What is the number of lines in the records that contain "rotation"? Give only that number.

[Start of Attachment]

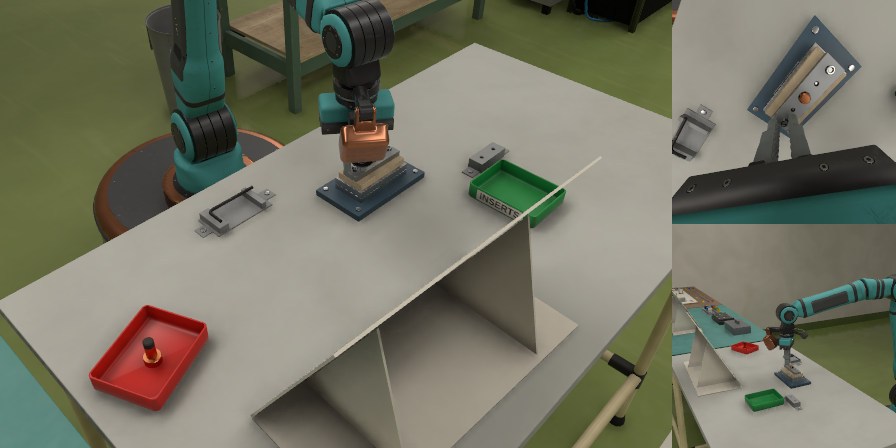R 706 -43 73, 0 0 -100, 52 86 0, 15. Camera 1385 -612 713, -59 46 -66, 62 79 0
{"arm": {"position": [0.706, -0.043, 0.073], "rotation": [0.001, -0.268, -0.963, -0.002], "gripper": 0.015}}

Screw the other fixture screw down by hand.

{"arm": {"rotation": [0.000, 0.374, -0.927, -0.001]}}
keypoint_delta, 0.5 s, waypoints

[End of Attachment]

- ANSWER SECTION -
2